La colonne Victor Hugo, son histoire et son secret
de Claude van Hoorebeck

critiqué par Micharlemagne, le 10 avril 2011
(Bruxelles - 73 ans)


La note:  étoiles
Du dénuement au dénouement
Le promeneur qui, venant de Genappe, se dirige vers Waterloo, traverse un hameau de quelques maisons baptisé « La Maison du Roi ». Qu’il ne se fasse pas d’illusion : cette appellation ne célèbre aucune visite royale ; elle se contente de rappeler le nom d’un ancien propriétaire de la grosse ferme qui est à gauche qui s’appelait « Le Roy » ou « De Coninck ». Un peu plus loin, sur sa gauche, son regard est attiré par le beau monument, dû au ciseau de Gérôme et dédié « aux derniers Combattants de la Grande Armée ». Sur sa droite, s’élève une colonne d’une vingtaine de mètres, visible de partout. A quel souverain, à quel général célèbre est donc dédié ce monument ?

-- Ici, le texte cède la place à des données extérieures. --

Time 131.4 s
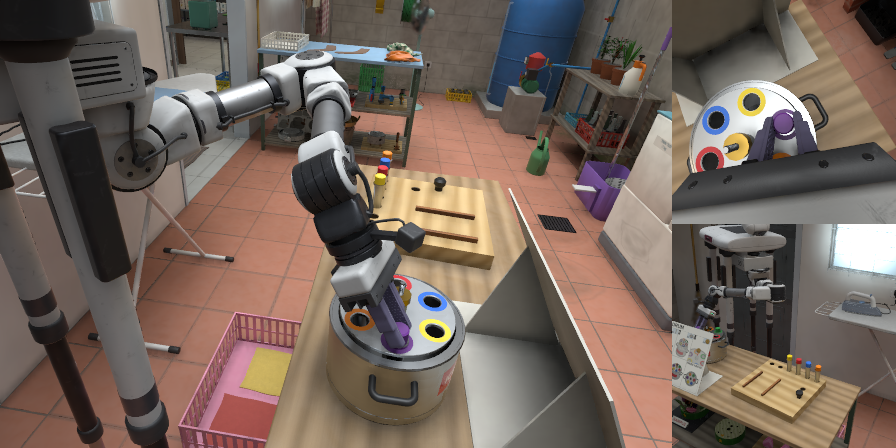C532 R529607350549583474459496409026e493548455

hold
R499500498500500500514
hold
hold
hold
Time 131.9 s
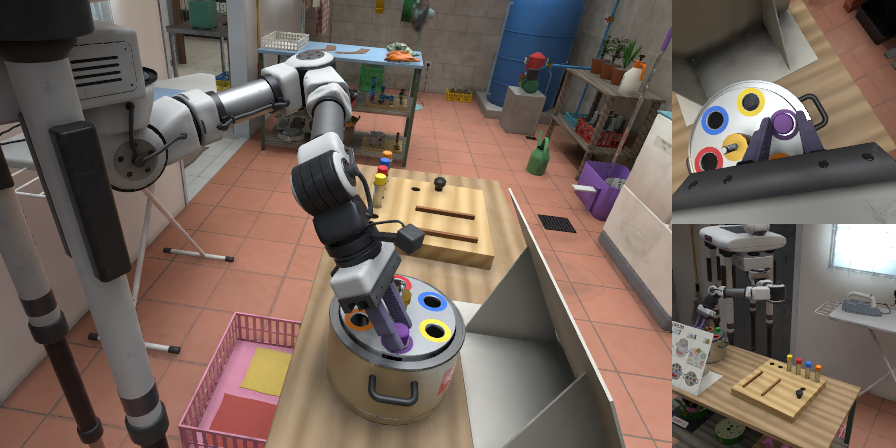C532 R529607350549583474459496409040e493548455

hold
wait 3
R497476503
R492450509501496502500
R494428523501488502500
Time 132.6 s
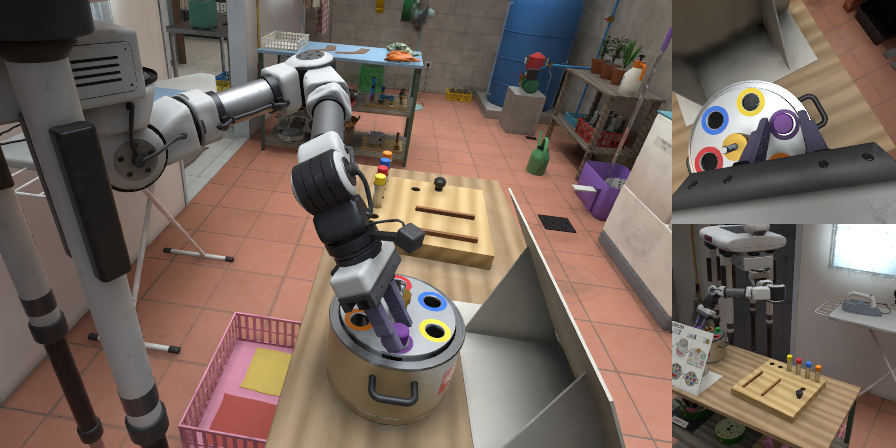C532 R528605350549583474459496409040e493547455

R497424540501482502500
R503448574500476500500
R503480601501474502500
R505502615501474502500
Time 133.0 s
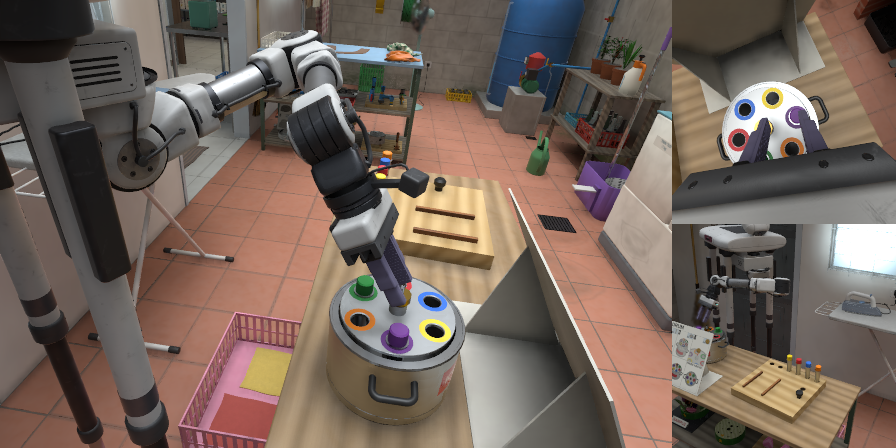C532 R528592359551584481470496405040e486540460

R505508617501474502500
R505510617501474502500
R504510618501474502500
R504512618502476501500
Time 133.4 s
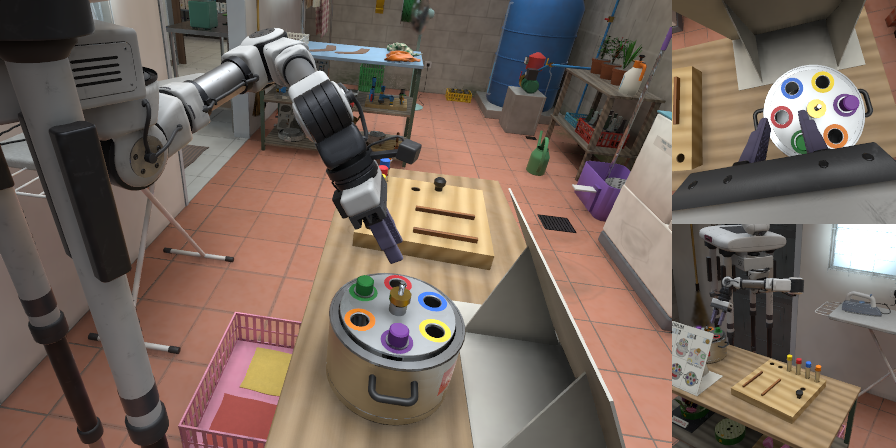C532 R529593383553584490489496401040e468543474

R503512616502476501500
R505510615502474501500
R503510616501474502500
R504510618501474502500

Le visiteur, s’approchant, découvre bientôt sur le socle de la colonne une plaque en bronze, patinée par le temps, où il reconnaît – quoiqu’avec un peu d’étonnement, il n’est pas de la région – le profil renfrogné mais universellement célèbre de Victor Hugo… Mû par la curiosité, notre promeneur entreprend alors – non sans quelque difficulté - de faire le tour de cette colonne et, sur la gauche du socle, découvre une autre plaque où sont inscrits ces mots :
« Waterloo ! Waterloo ! Waterloo ! Morne plaine !
Comme une onde qui bout dans une urne trop pleine
Dans ton cirque de bois, de coteaux, de vallons
La pâle mort mêlait les sombres bataillons. »

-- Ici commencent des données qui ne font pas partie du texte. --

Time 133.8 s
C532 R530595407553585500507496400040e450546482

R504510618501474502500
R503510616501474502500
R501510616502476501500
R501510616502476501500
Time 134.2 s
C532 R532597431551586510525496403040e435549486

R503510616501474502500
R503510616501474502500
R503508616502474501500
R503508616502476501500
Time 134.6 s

Et, comme il a des lettres, notre promeneur se rappelle instantanément les quatre premiers vers du deuxième poème de « L’Expiation », extrait des « Châtiments » du génial Victor. Très vite lui viennent à l’esprit les chapitres du livre premier – justement intitulé « Waterloo » - de la deuxième partie (Cosette) du grand roman « Les Misérables ». De l’autre côté, une plaque jumelle à celle-ci porte ces mots extraits du discours de Victor Hugo au Congrès de la Paix, le 21 août 1849 (la plaque porte erronément la date du 22 août) :
« Un jour viendra où il n’y aura plus d’autres champs de bataille que les marchés s’ouvrant au commerce et les esprits s’ouvrant aux idées »
Enfin, à l’arrière, une dernière inscription vient l’éclairer :
« Ce monument parachevé par le Comité Victor Hugo A.S.B.L. Bruxelles a été inauguré le 24 juin 1956. Premier promoteur Hector Fleischmann († 1914) Manuel Ley & Jean Verhoeven, Architectes. »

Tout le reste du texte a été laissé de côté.